Shome began his career while still a student, holding his first solo exhibition at the Charukala College gallery in 1968, titled "Untitled".

During the Bangladesh Liberation War in 1971, Shome was a freedom fighter. He worked as a designer in the Directorate of Press, Publicity, Information and Broadcasting at Mujibnagar (the provisional government of Bangladesh). He was the youngest member of a six-person team led by Quamrul Hassan that created posters and paintings for the war effort.

===Later career===

For over thirty-five years, Shome worked as a senior artist and later chief artist at the Bangladesh National Herbarium until his retirement.

In 1985, he created a popular series of children's colouring books titled Esho, Chhobi Aki. He has also written several books, including Bangladesher Shadhinota Songrame Shilpisomaj (Society of Artists in Bangladesh's Liberation Struggle).

Shome's works have been included in numerous publications, including the album Sadakalo '71, a collection of black and white artworks by 57 artists on the Liberation War.

==Artistic practice==

Shome works across a range of media, including oil, acrylic, watercolour, pastel, line drawing, and collograph. He is known for his exploration of lines, often using white ink on black paper to create stark, minimalist drawings.

His works frequently depict the Bangladesh Liberation War, the Bengali Language Movement, and the lives and landscapes of Bangladesh, including villages, rivers, and the people of Bengal.
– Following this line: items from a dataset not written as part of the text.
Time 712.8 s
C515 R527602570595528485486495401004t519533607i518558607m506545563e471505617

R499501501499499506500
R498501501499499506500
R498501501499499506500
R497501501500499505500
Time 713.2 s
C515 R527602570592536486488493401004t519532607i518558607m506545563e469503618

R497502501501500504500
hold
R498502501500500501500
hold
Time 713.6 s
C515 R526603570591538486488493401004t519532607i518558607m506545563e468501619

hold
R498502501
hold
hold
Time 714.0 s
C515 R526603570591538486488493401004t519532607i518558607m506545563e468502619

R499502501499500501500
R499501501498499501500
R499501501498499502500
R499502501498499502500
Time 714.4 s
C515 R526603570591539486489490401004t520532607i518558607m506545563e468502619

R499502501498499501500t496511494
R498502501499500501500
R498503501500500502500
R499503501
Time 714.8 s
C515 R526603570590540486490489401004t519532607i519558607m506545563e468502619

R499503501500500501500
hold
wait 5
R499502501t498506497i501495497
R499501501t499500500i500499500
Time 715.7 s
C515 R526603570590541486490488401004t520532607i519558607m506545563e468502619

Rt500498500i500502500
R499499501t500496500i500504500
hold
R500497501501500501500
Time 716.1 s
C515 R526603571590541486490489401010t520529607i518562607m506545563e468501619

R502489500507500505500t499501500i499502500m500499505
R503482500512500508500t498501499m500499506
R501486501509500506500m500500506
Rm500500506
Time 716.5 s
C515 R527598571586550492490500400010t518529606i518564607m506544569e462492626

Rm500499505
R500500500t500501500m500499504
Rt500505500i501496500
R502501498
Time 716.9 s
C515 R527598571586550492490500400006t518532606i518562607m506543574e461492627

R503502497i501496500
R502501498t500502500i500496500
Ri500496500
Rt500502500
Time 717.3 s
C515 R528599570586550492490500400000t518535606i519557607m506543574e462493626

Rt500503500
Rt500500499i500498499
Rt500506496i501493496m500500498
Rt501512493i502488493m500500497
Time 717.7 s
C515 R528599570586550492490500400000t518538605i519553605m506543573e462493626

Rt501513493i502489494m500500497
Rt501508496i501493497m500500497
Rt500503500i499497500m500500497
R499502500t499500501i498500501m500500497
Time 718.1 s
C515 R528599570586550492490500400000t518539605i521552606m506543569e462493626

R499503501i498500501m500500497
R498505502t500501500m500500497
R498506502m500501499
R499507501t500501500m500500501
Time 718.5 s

He has also created portraits of Lalon and other bauls, and explored themes of nature, women, and horses.

==Selected exhibitions==

===Solo exhibitions===

Shome has held twelve solo exhibitions. These include:

- Untitled (1968) – Charukala College Gallery, Dhaka (first solo)
- Life in Abstraction, Abstraction in Life (2013) – Bengal Gallery of Fine Arts, Dhaka
- Liberation War Bangabandhu Bangladesh (2019) – Gallery Chitrak, Dhaka (11th solo)
- Lines of Grace (2022) – Gallery Shilpangan, Dhaka (12th solo)

===Group exhibitions===

Shome has participated in over 60 group exhibitions in Bangladesh and abroad, including in India, Germany, England, Hong Kong, and Brazil.

==Awards and recognition==

Shome has received several awards, including:

- Shilpacharya Zainul Abedin Award
- Atish Dipankar Gold Medal
- Palok Shishu Sahitya Sangshad Award
- Chandrabati Gold Medal
- Poet Abu Zafar Obaidullah Award
- Begum Faizunessa Gold Medal

In 2022, Focus Bangladesh honoured him with a Lifetime Achievement Award for his contribution to fine arts in the country.